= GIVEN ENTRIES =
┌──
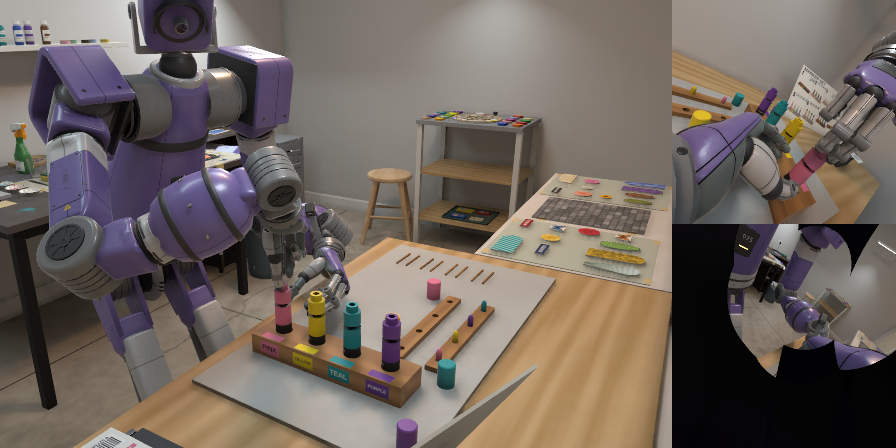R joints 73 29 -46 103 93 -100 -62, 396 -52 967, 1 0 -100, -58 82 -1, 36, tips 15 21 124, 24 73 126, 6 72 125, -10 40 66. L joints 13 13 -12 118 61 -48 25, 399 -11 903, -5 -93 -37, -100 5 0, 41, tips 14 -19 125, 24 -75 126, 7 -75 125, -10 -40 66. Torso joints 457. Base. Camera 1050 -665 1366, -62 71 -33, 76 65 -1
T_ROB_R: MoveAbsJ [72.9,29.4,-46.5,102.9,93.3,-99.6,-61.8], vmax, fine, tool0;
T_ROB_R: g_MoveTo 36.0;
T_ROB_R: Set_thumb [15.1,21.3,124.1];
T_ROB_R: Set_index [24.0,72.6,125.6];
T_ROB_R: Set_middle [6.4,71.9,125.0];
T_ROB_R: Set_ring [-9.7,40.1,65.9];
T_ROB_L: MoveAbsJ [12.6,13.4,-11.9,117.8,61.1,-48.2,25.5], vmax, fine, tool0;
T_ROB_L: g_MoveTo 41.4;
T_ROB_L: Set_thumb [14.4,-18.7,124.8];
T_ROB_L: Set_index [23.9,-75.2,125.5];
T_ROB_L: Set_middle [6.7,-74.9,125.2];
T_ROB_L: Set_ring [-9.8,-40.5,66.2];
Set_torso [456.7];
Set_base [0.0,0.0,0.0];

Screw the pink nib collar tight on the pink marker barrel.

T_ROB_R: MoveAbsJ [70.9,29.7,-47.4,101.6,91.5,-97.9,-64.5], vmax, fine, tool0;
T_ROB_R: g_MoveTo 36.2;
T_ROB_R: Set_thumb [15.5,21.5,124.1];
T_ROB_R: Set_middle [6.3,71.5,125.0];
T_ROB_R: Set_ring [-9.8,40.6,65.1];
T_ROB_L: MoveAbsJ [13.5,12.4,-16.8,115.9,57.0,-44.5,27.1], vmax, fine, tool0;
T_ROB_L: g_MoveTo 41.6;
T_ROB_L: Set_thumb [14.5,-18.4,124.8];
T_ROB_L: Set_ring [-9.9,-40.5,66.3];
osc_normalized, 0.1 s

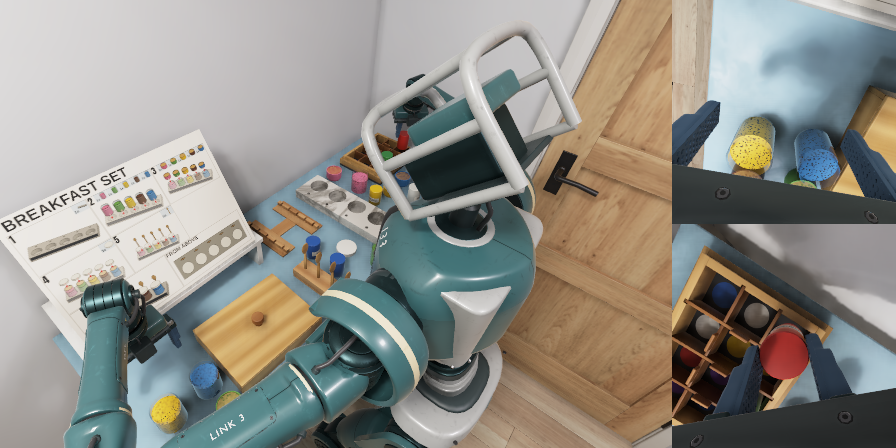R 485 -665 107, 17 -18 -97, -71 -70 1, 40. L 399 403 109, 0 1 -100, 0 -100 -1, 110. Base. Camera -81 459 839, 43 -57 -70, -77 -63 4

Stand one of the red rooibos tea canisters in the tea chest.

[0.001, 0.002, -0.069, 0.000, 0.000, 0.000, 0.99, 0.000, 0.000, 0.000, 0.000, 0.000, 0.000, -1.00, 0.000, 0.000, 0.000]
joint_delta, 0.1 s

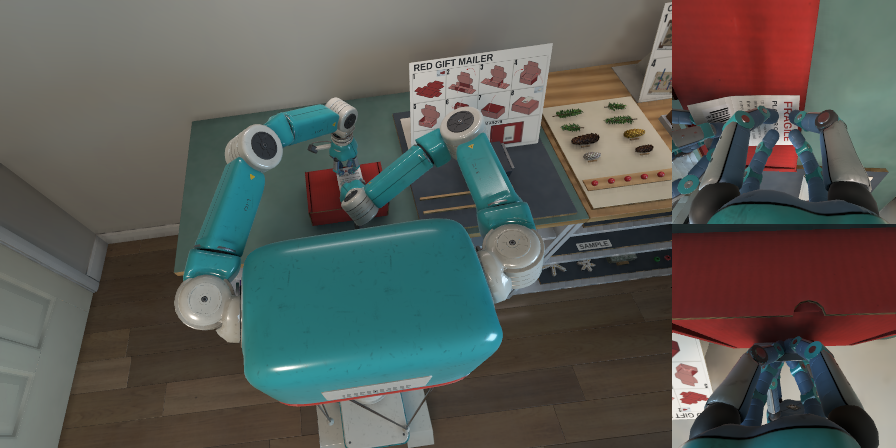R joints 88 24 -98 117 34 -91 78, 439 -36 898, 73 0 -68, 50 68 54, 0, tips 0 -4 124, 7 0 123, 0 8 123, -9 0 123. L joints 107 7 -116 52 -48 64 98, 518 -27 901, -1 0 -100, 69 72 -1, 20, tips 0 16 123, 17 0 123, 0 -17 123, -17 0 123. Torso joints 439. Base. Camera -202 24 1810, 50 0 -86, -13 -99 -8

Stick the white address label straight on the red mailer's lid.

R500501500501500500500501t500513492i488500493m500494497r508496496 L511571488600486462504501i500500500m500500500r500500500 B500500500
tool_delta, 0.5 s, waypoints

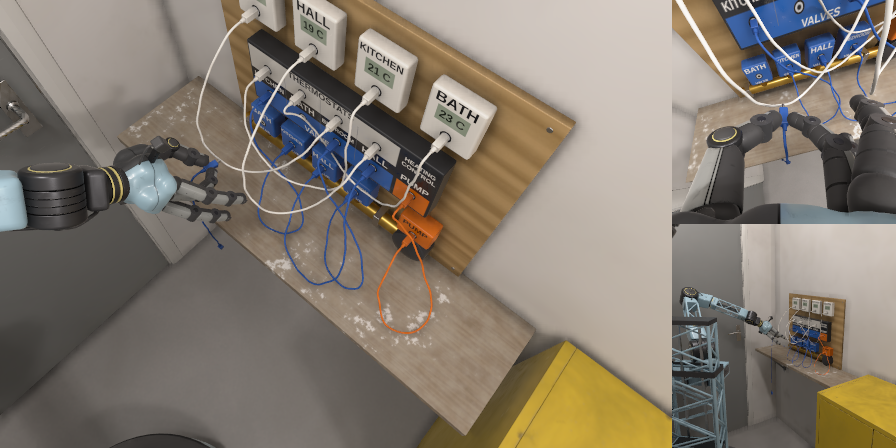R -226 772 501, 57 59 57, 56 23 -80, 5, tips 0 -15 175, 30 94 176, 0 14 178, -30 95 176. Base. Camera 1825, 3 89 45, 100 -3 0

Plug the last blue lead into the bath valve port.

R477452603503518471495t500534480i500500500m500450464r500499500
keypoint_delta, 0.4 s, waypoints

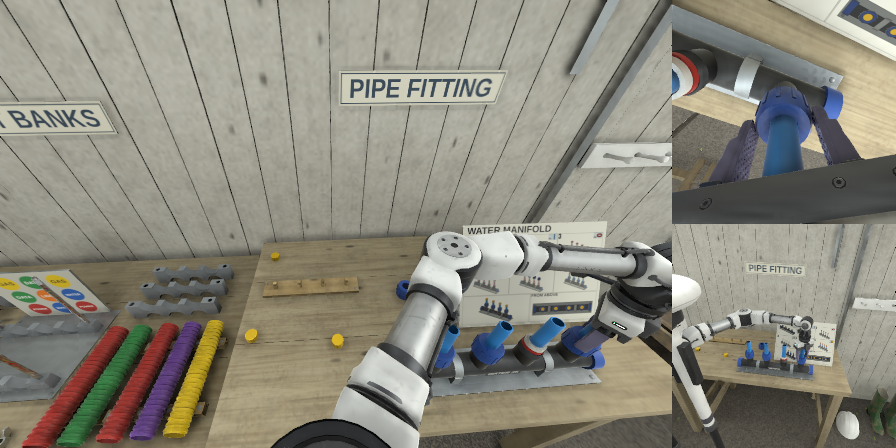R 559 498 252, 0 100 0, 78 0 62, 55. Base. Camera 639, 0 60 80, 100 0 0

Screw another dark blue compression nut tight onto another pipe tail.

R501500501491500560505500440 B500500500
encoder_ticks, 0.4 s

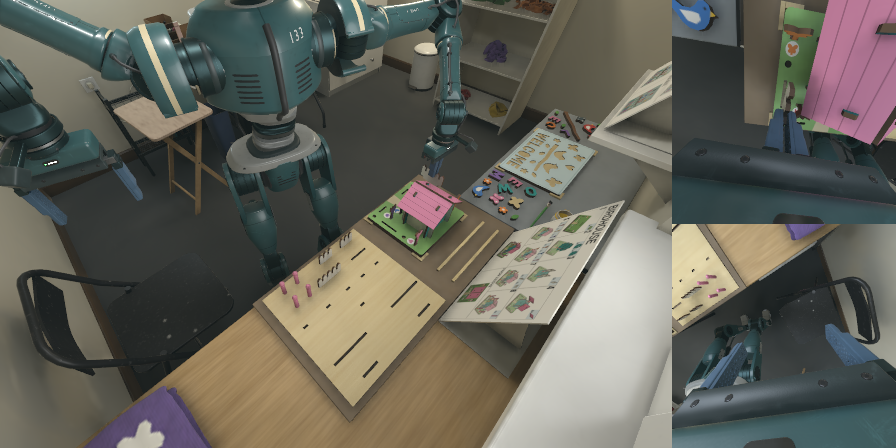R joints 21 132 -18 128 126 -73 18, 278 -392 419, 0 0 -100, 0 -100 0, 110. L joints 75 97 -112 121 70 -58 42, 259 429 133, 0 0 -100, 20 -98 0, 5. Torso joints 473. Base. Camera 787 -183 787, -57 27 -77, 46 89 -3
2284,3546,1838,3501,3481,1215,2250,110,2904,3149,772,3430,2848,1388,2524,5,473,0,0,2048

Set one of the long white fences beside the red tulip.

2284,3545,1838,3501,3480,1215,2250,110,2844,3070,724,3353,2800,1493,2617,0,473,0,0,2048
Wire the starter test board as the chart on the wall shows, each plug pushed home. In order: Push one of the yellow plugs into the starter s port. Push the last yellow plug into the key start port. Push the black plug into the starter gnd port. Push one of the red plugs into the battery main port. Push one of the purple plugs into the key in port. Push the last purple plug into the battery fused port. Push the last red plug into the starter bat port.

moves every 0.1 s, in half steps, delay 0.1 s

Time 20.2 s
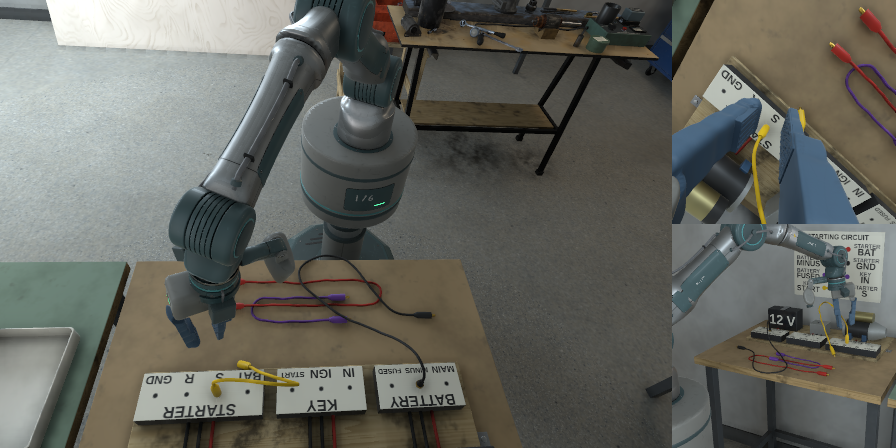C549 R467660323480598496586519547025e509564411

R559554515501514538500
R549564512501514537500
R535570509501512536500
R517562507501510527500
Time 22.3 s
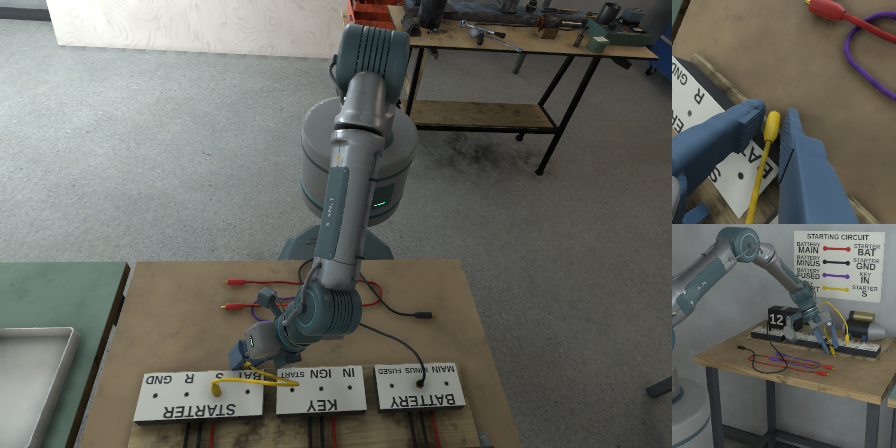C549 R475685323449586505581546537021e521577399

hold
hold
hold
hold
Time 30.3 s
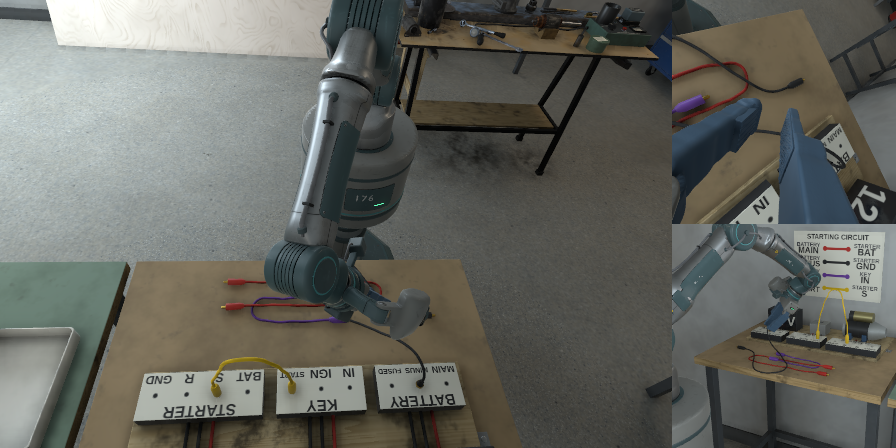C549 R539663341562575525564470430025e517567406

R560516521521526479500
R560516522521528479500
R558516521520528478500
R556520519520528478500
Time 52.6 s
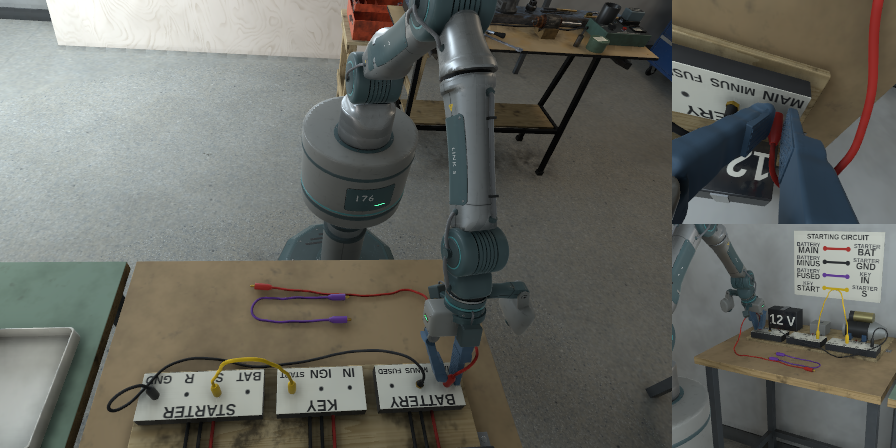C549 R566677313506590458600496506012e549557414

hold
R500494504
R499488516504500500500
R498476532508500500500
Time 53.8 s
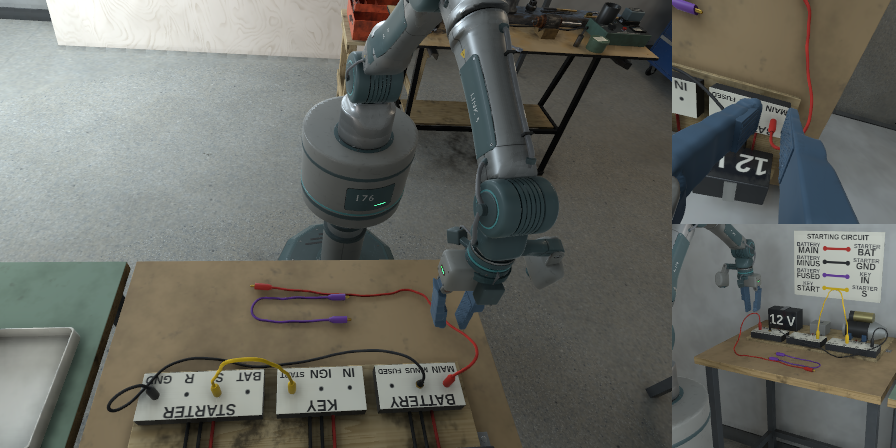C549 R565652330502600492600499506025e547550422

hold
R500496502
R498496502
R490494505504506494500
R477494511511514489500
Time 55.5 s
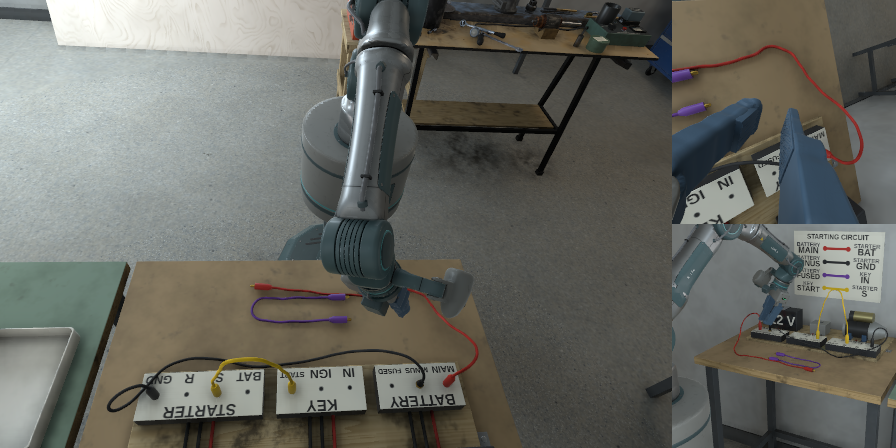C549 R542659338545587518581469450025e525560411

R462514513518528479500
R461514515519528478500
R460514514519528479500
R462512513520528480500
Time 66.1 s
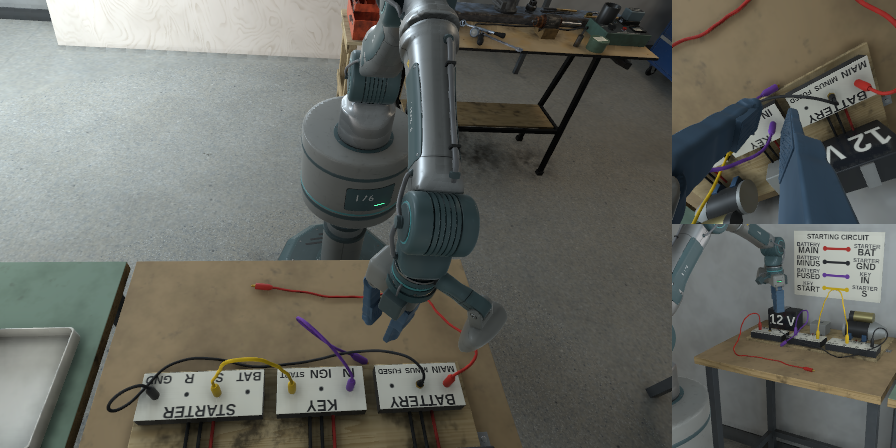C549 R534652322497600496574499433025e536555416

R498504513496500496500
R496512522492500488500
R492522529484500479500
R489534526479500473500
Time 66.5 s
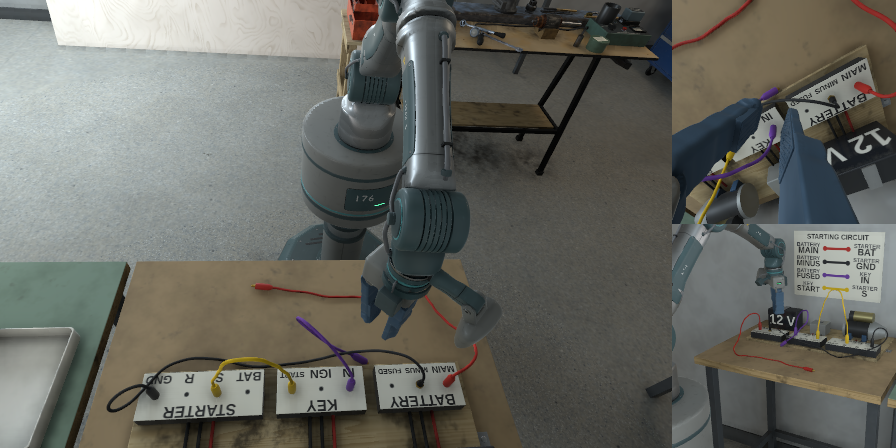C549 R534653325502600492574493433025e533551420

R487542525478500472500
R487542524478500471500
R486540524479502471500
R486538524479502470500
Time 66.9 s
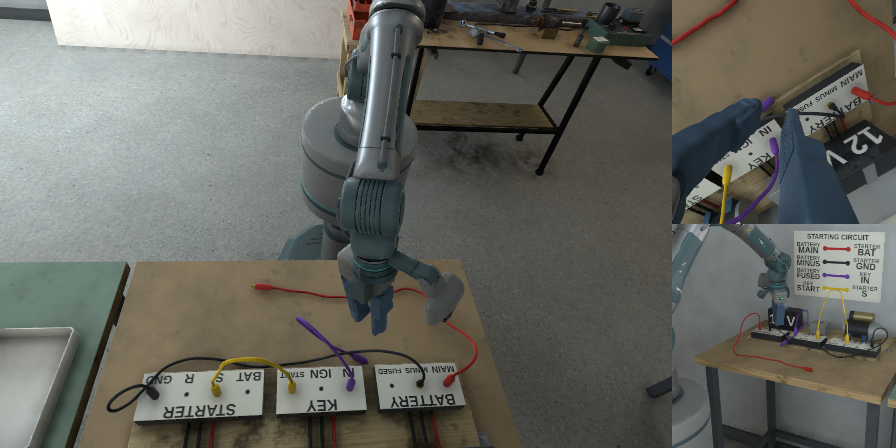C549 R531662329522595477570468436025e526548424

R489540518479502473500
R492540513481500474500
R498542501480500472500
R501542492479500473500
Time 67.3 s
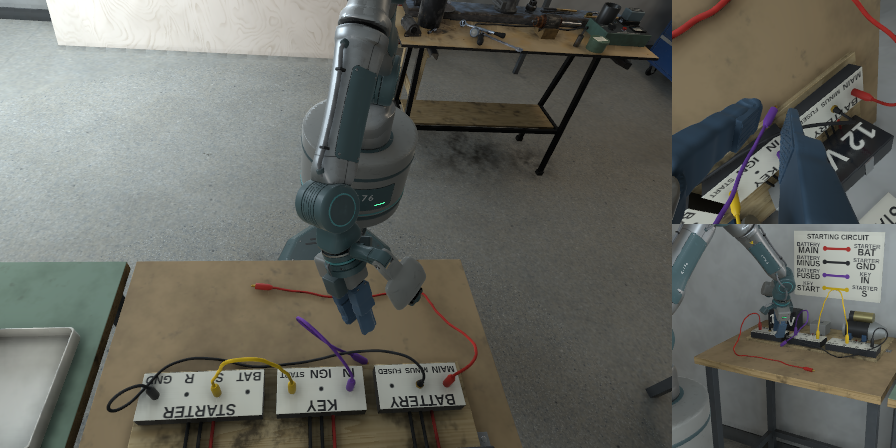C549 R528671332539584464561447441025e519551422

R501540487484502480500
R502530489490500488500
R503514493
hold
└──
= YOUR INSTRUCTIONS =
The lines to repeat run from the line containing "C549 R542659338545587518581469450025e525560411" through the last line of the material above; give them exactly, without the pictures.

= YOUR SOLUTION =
C549 R542659338545587518581469450025e525560411

R462514513518528479500
R461514515519528478500
R460514514519528479500
R462512513520528480500
Time 66.1 s
C549 R534652322497600496574499433025e536555416

R498504513496500496500
R496512522492500488500
R492522529484500479500
R489534526479500473500
Time 66.5 s
C549 R534653325502600492574493433025e533551420

R487542525478500472500
R487542524478500471500
R486540524479502471500
R486538524479502470500
Time 66.9 s
C549 R531662329522595477570468436025e526548424

R489540518479502473500
R492540513481500474500
R498542501480500472500
R501542492479500473500
Time 67.3 s
C549 R528671332539584464561447441025e519551422

R501540487484502480500
R502530489490500488500
R503514493
hold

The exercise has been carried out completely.